The NSF's 1985 decision to create a national supercomputing network reflected a recognition that computational science had become foundational across disciplines — physics, chemistry, biology, materials science, climate modeling, and engineering all required computing resources that exceeded what research universities could provide from their own budgets. The five centers it funded were geographically distributed: Cornell (the Cornell Theory Center), the University of Illinois (the National Center for Supercomputing Applications), the Pittsburgh Supercomputing Center (jointly run by Carnegie Mellon, the University of Pittsburgh, and Westinghouse), the John von Neumann Center at Princeton, and UC San Diego each received substantial funding to acquire and operate high-performance computing systems and make them available to researchers nationwide.

This was a deliberate act of scientific infrastructure building — the computational equivalent of funding telescope observatories or particle accelerators. Individual researchers submitting proposals to the NSF could request computing time at these centers just as they might request telescope time at a national observatory. The model democratized access to supercomputing in a way that transformed what was computationally possible for academic research.

San Diego's center was from the beginning more than a data center with expensive hardware. It pursued research in the methodologies of high-performance computing itself — in how to design algorithms, software, and data management systems that could make effective use of the fastest machines available — and in applications to fields ranging from computational biology to geoinformatics to visualization.

Among SDSC's most enduring contributions is its role in creating and maintaining the Protein Data Bank — a worldwide repository of three-dimensional structural data for biological molecules, primarily proteins and nucleic acids. Structural biology, which determines the three-dimensional shapes of molecules using techniques like X-ray crystallography and electron microscopy, generates data that is useless to the broader research community unless it is archived, standardized, and made freely accessible. The Protein Data Bank, which SDSC manages in partnership with other institutions, provides that infrastructure.

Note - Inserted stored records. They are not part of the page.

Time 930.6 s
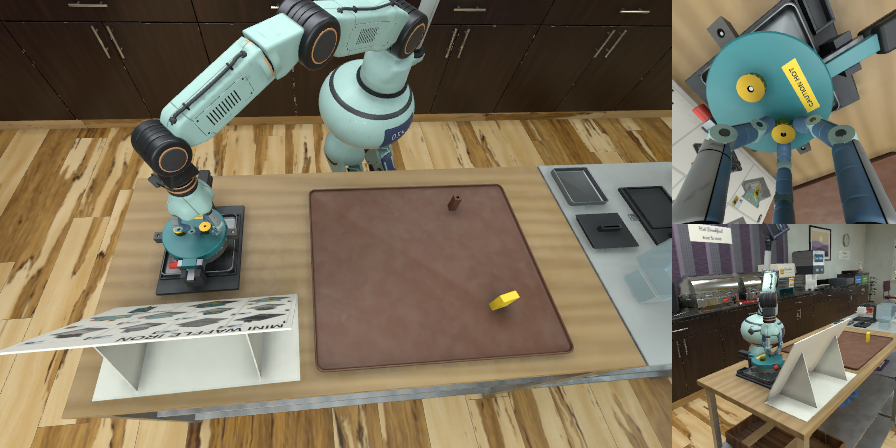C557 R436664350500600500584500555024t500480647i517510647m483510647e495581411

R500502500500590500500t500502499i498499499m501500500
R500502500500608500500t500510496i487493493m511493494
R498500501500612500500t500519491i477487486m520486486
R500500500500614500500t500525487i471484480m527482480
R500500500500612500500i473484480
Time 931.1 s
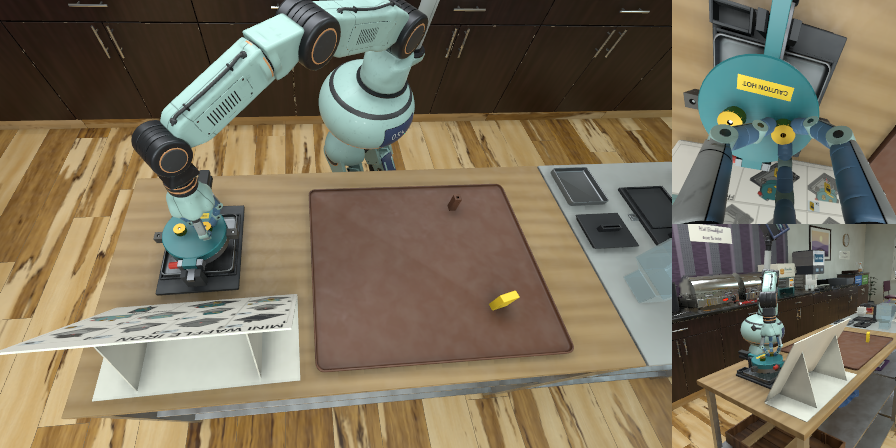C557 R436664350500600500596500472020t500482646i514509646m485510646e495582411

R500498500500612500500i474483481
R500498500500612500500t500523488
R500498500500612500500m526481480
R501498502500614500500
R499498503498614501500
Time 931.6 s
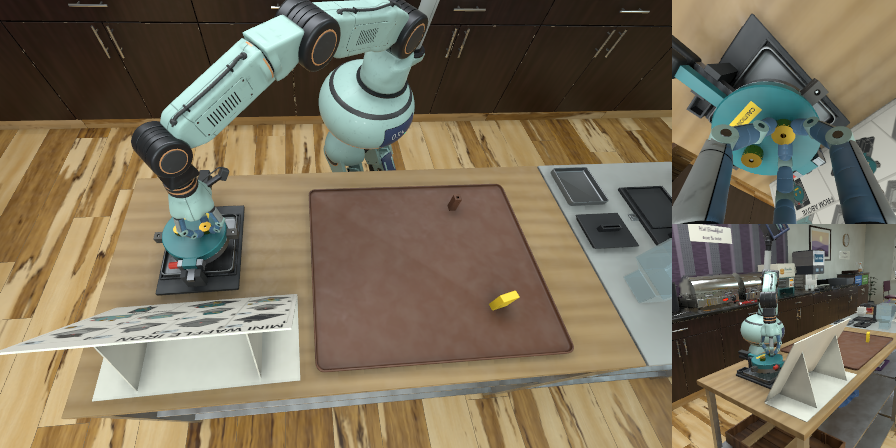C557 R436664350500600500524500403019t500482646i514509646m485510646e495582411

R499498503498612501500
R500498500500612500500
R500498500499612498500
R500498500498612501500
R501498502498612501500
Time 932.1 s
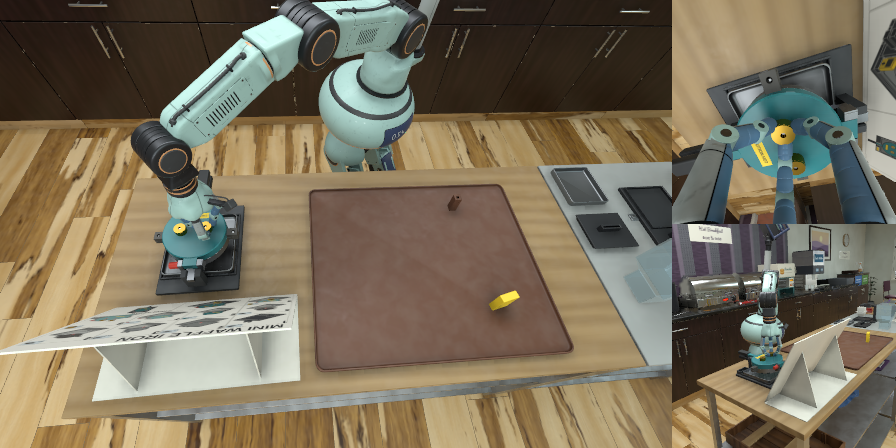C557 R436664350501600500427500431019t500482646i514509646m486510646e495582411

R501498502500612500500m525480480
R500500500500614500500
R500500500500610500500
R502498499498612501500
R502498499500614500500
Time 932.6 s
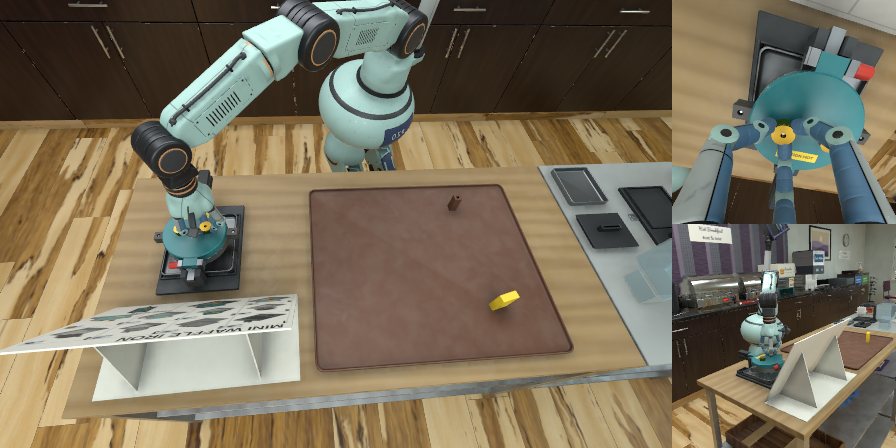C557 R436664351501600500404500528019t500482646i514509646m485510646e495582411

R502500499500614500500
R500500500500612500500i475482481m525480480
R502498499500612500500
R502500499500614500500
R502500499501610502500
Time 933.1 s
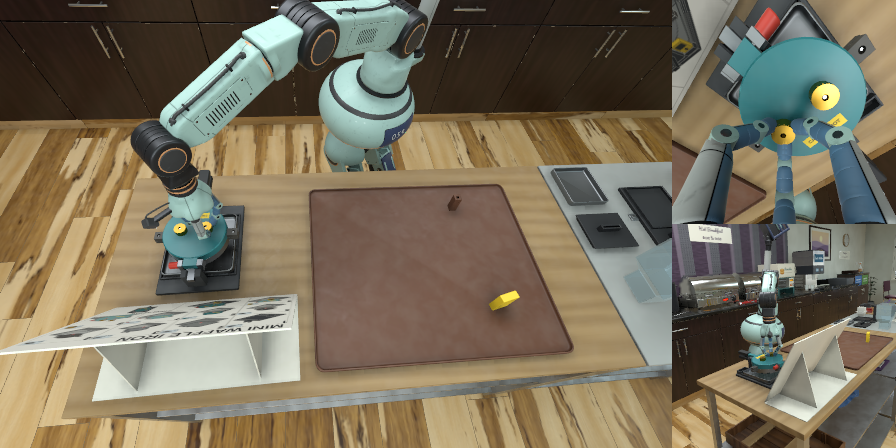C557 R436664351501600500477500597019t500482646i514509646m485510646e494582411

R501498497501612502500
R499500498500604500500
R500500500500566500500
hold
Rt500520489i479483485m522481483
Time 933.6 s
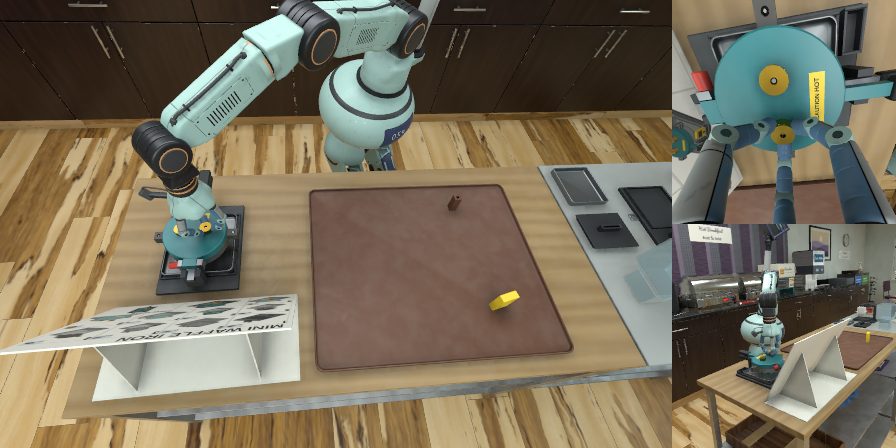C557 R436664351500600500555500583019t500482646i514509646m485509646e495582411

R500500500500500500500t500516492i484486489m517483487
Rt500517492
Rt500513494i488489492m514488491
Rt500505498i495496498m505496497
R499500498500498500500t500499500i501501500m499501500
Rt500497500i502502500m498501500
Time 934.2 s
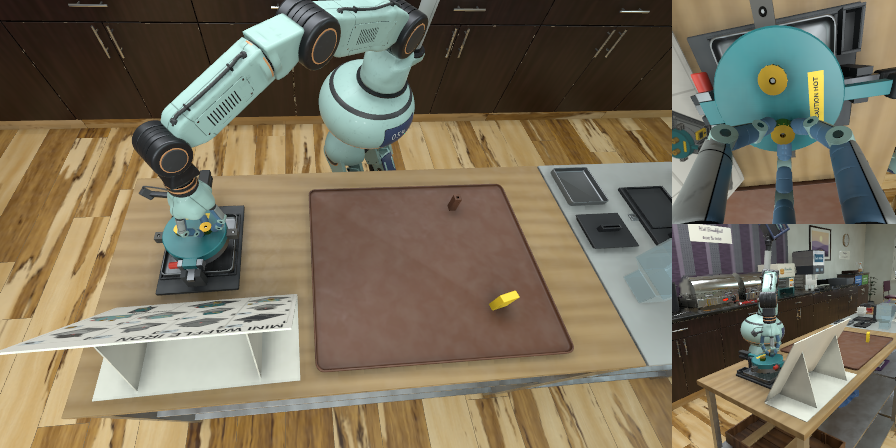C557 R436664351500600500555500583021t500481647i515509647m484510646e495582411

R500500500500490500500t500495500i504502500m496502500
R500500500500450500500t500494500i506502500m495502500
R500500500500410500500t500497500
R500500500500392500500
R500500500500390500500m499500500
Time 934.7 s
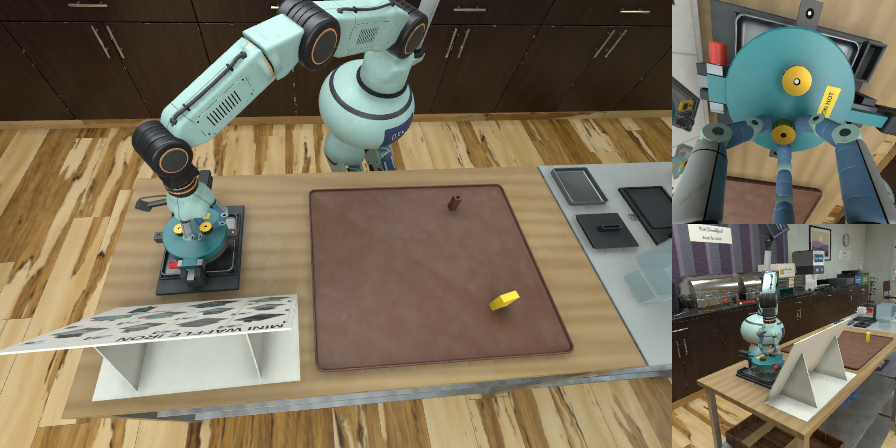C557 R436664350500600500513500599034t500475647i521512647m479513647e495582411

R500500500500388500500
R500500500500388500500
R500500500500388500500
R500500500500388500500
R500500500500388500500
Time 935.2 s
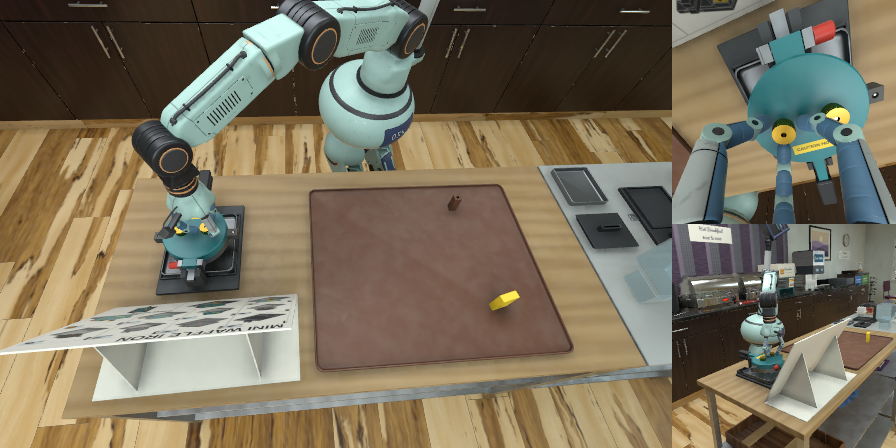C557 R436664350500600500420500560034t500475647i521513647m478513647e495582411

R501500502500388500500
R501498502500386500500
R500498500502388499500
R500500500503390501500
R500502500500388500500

The database matters enormously in an era when drug discovery depends on understanding how proteins are shaped and how potential drug molecules might interact with those shapes. The COVID-19 vaccines that were developed with unprecedented speed depended on structural data about the SARS-CoV-2 spike protein that was deposited in databases like the Protein Data Bank within weeks of the virus being sequenced. The value of open, accessible scientific data infrastructure becomes most visible in moments of crisis, when the accumulated work of decades can be mobilized rapidly.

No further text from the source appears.